BiblioX · 10/12/2020 06:18

Mine makes me lots of cuppas, runs me baths, makes me hot water bottles, stops what he is doing immediately if he can tell I need a cuddle. He always walks the dog. He never has a lie-in as I deal with the kids at night, so he immediately and happily gets up by 7.30am. When I come home with the shopping he comes and fetches it all from the car, and puts it all away - he has a cup of tea waiting for me as he knows covid-shopping stresses me. He is my kind, gentle and loving rock. Oh, and he never complains about doing his fair share of housework as it’s his home too.

JorisBonson · 10/12/2020 07:33

He's just a general all round good guy and not a cunt.

I'll take that.

Lovelydiscusfish · 10/12/2020 07:57

My boyfriend is a gem. Often buys me gifts - just little cheap things he sees and thinks I would like. When he is here (he works away loads, incredibly long brutal hours), he cooks, cleans the house, does the laundry, fixes stuff for me. He says lovely things, and reassures me all the time. He texts lovely things. He will watch the snooker with me all night (my favourite) and pretend he is interested although his mum said he doesn’t actually like it that much! And he will get up ludicrously early to drive all the way to his work, just so we can spend one more night together. And I LOVE HIM!

UnwantedOpinionBelow · 12/12/2020 03:20

My DH will go to the supermarket to buy me tampons or to get us drinks and snacks. He also drives me around everywhere as I can't drive just yet (learning)! He notices when I get dressed up or even when I am without makeup and compliments me - in general he is a very selfless being and in general just a really loving man and I do appreciate him dearly.

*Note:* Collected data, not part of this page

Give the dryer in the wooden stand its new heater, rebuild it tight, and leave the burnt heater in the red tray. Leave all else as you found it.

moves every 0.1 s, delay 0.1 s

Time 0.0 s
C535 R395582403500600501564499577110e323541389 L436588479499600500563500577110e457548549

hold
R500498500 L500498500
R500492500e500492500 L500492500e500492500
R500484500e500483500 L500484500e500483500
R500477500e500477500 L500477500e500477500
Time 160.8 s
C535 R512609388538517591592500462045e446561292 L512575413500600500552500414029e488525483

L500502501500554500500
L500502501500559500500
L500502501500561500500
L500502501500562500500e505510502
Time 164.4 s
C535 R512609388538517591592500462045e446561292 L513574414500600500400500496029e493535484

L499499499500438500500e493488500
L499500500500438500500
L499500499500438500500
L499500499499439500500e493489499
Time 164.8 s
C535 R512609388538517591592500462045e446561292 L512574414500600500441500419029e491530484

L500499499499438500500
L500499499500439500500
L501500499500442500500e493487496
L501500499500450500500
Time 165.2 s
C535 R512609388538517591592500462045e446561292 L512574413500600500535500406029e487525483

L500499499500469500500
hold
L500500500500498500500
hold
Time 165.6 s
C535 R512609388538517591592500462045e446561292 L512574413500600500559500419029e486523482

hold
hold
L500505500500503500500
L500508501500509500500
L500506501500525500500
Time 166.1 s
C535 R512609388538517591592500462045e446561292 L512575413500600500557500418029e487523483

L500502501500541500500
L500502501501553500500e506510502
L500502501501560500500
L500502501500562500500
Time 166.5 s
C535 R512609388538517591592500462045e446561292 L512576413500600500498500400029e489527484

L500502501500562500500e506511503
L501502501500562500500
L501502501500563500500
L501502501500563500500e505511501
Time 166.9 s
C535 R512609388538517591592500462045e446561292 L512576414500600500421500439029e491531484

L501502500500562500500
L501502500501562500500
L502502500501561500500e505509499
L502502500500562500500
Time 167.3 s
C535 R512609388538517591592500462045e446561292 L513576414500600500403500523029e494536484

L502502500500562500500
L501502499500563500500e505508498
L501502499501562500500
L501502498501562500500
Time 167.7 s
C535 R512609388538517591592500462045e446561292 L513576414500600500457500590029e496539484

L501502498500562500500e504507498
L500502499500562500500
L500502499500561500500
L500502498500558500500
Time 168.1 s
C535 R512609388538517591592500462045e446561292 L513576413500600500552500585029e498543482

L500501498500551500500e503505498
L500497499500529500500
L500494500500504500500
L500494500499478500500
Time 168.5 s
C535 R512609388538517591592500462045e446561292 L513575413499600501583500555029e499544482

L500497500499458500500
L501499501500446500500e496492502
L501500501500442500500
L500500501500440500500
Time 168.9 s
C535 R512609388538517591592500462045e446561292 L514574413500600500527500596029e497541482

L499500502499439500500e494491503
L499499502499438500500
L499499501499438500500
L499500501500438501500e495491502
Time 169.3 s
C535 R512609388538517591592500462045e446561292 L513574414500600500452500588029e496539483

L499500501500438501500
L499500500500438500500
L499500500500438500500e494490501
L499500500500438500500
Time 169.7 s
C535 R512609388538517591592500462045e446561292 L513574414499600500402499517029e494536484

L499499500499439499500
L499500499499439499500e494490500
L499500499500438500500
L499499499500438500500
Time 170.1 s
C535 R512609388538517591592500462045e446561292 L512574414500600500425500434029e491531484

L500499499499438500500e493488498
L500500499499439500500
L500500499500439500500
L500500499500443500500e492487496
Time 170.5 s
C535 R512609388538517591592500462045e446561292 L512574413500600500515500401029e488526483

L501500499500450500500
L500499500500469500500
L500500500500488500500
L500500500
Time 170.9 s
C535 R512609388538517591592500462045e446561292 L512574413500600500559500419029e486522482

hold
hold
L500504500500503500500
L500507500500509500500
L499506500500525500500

lovelemoncurd · 12/12/2020 03:35

23 years later and hubby still is as kind as the day I met him but if he cracks the joke that he hasn't managed to get me anything for Xmas and then produces his presents one more year....

litterbird · 12/12/2020 15:34

@JorisBonson

He's just a general all round good guy and not a cunt.

I'll take that.

This, this and this!!! Brilliant JorisBonson.....mine is just the same...thank you for making me laugh out loud.